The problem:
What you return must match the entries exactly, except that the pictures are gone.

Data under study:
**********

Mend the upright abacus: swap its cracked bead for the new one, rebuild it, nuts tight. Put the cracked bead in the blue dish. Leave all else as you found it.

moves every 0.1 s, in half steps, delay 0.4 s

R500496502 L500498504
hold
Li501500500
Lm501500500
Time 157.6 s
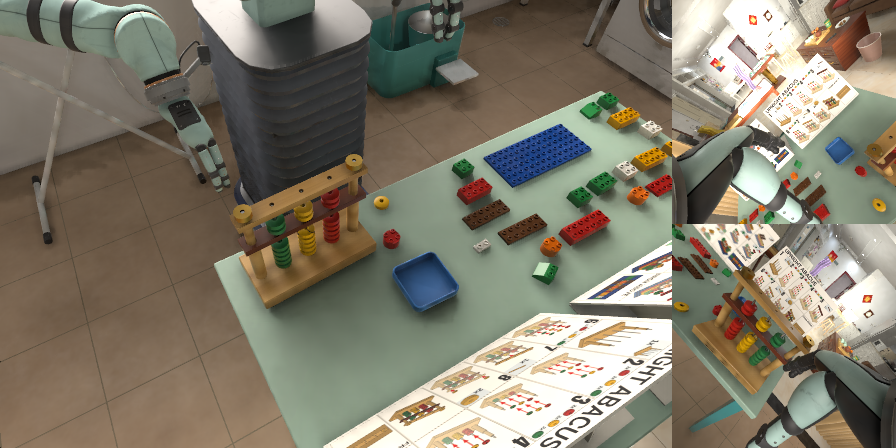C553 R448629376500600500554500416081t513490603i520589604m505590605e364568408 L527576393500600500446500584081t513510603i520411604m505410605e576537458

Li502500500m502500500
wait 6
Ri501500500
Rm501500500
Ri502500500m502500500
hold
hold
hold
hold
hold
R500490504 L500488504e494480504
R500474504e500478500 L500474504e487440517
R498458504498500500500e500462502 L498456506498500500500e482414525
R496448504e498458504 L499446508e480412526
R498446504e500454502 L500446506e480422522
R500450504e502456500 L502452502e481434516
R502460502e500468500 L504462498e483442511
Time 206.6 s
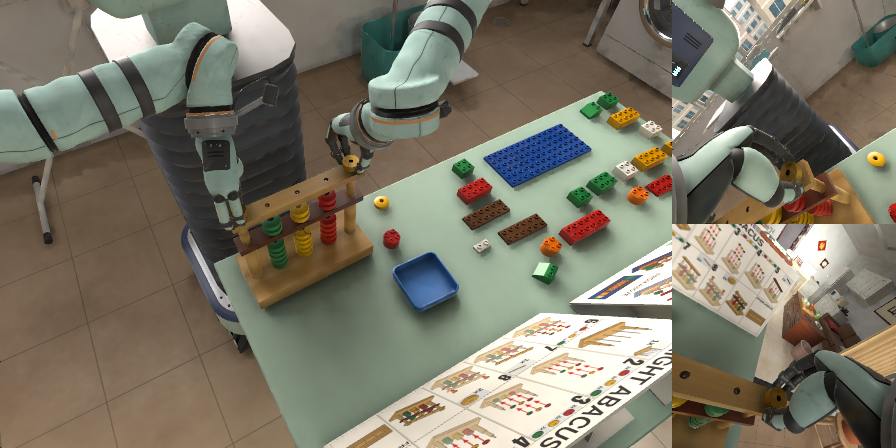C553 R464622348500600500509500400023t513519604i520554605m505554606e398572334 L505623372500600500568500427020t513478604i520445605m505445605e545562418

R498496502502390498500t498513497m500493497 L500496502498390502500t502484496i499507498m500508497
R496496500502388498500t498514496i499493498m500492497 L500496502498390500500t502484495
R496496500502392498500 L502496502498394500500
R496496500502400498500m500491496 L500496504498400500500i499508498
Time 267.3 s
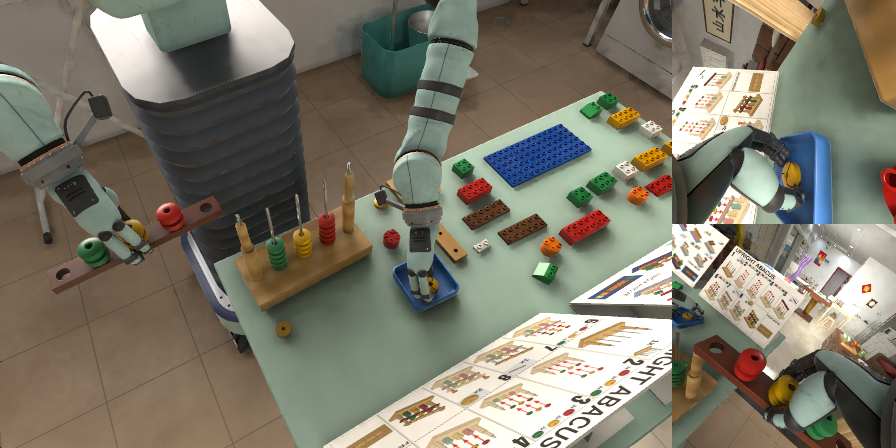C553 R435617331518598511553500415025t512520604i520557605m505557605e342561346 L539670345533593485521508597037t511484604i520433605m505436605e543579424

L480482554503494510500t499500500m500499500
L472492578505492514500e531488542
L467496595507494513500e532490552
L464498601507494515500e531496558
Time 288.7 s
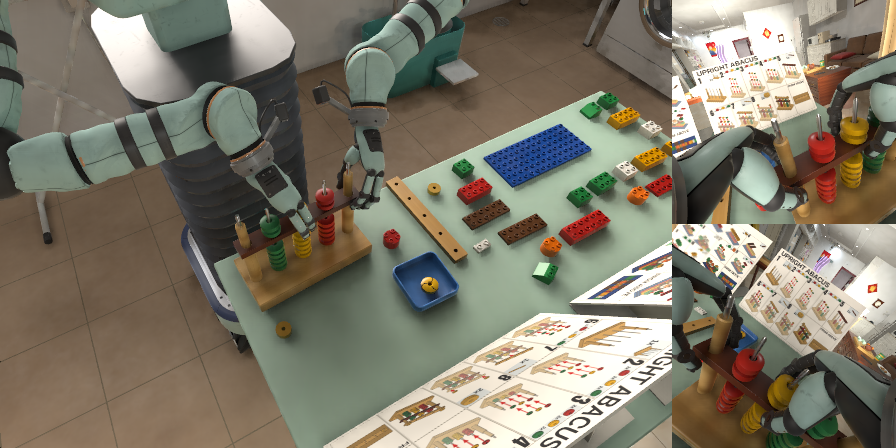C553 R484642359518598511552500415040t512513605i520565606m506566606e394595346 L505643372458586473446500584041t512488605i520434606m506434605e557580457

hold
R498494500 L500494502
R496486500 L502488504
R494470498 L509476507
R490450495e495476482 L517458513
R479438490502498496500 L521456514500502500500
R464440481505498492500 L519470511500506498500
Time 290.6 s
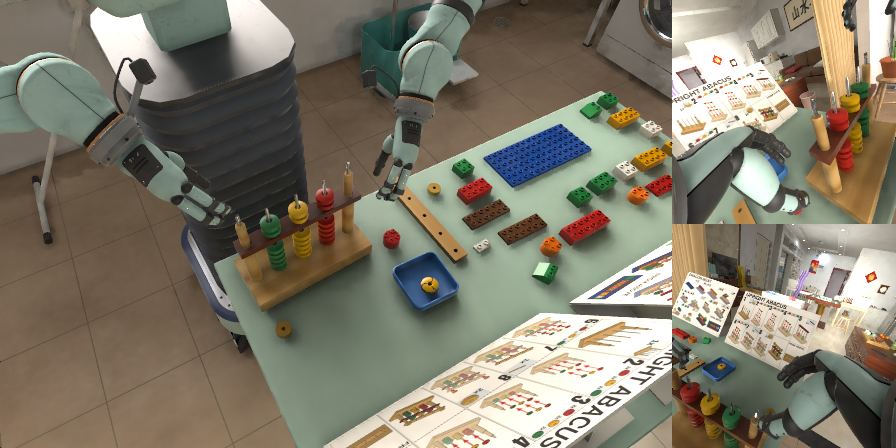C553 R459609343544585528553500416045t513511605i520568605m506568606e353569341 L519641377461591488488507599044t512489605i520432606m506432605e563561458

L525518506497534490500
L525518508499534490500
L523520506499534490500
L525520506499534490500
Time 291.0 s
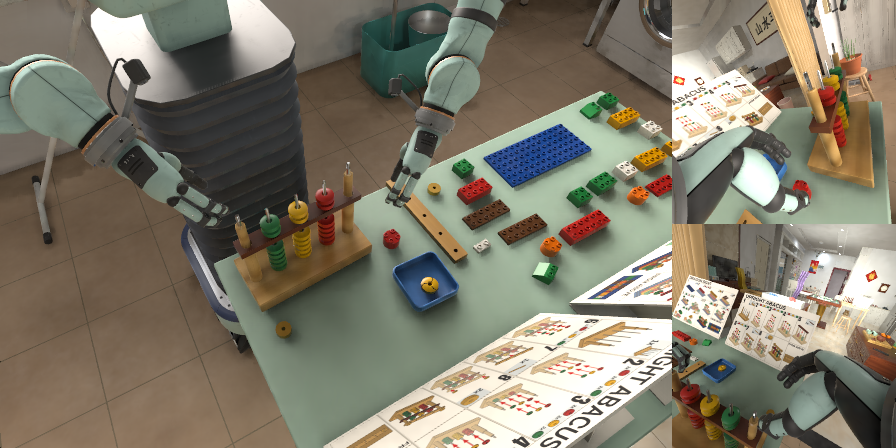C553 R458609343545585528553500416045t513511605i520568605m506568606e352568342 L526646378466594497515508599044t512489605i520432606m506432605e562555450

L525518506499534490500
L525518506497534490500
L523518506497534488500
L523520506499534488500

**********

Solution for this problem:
Mend the upright abacus: swap its cracked bead for the new one, rebuild it, nuts tight. Put the cracked bead in the blue dish. Leave all else as you found it.

moves every 0.1 s, in half steps, delay 0.4 s

R500496502 L500498504
hold
Li501500500
Lm501500500
Time 157.6 s
C553 R448629376500600500554500416081t513490603i520589604m505590605e364568408 L527576393500600500446500584081t513510603i520411604m505410605e576537458

Li502500500m502500500
wait 6
Ri501500500
Rm501500500
Ri502500500m502500500
hold
hold
hold
hold
hold
R500490504 L500488504e494480504
R500474504e500478500 L500474504e487440517
R498458504498500500500e500462502 L498456506498500500500e482414525
R496448504e498458504 L499446508e480412526
R498446504e500454502 L500446506e480422522
R500450504e502456500 L502452502e481434516
R502460502e500468500 L504462498e483442511
Time 206.6 s
C553 R464622348500600500509500400023t513519604i520554605m505554606e398572334 L505623372500600500568500427020t513478604i520445605m505445605e545562418

R498496502502390498500t498513497m500493497 L500496502498390502500t502484496i499507498m500508497
R496496500502388498500t498514496i499493498m500492497 L500496502498390500500t502484495
R496496500502392498500 L502496502498394500500
R496496500502400498500m500491496 L500496504498400500500i499508498
Time 267.3 s
C553 R435617331518598511553500415025t512520604i520557605m505557605e342561346 L539670345533593485521508597037t511484604i520433605m505436605e543579424

L480482554503494510500t499500500m500499500
L472492578505492514500e531488542
L467496595507494513500e532490552
L464498601507494515500e531496558
Time 288.7 s
C553 R484642359518598511552500415040t512513605i520565606m506566606e394595346 L505643372458586473446500584041t512488605i520434606m506434605e557580457

hold
R498494500 L500494502
R496486500 L502488504
R494470498 L509476507
R490450495e495476482 L517458513
R479438490502498496500 L521456514500502500500
R464440481505498492500 L519470511500506498500
Time 290.6 s
C553 R459609343544585528553500416045t513511605i520568605m506568606e353569341 L519641377461591488488507599044t512489605i520432606m506432605e563561458

L525518506497534490500
L525518508499534490500
L523520506499534490500
L525520506499534490500
Time 291.0 s
C553 R458609343545585528553500416045t513511605i520568605m506568606e352568342 L526646378466594497515508599044t512489605i520432606m506432605e562555450

L525518506499534490500
L525518506497534490500
L523518506497534488500
L523520506499534488500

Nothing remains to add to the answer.